The fact is that if politicians were not so venal, hypocritical and suffering with collective amnesia, we could solve all the NHS’s problems tomorrow.
Firstly, this government could make it legally enforceable for local councils to provide care beds for elderly people and FUND them. Then they could impose a new GP contract informing doctors they are obliged to work from 7am to 8pm in shifts and to give full cover overnight and at the weekend.
I can’t see why GPs would mind this, as they received an enormous pay rise in 2004 for effectively doing less work, and government data has revealed that nearly a million people went to A&E last year because they could not get a doctor’s appointment.
Then the government could reverse Britain’s absurd 24-hour drinking laws and set up tents in city centres to deal with the drunks there, letting them sleep it off and fining them £100 on the spot for their trouble.
Finally, they could stop treating A&E as the poor bloody infantry – there to clean up after all the other departments have gone home for tea.
For the first three days this week all we heard was a barrage of bickering over who loves the NHS most and who can look after it best.
Labour may have created the NHS in 1948. But it was Labour who introduced the 2004 GP contract and Labour who allowed 24/7 boozing and with it the culture of entitlement to help and assistance for the terminally trollied.
It was Labour, too, who opened the front door and waved in every single EU resident who fancied coming and living here – leaving us to feed, educate and treat in A&E a possible two million more people.

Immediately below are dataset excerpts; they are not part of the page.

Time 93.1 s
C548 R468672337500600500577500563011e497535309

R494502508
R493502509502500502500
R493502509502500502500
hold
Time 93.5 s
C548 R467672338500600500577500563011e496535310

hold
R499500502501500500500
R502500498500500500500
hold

It’s the Conservatives who refuse to operate their beloved free-market policies when it comes to beefing up the wages and conditions of A&E staff, to reflect their wonky work hours and massive stress, and it’s the Conservatives and their useless Liberal Democrat partners who are guilty of refusing to fund the proper numbers of local authority care beds.
So I don’t want to hear another word from any of them about how THEY know best when the past 20 years have proved anything but.
I don’t know who is going to win this forthcoming election but I DO know that whoever triumphs won’t do anything to help one anxious A&E consultant who doesn’t know where the next bed is coming from, and neither will it assist one tearful nurse left in charge of 20 drunks who should have known better.
I also know – as we all do – that while the people who run this country are a sub-standard shower, the people who staff our A&Es are heroic.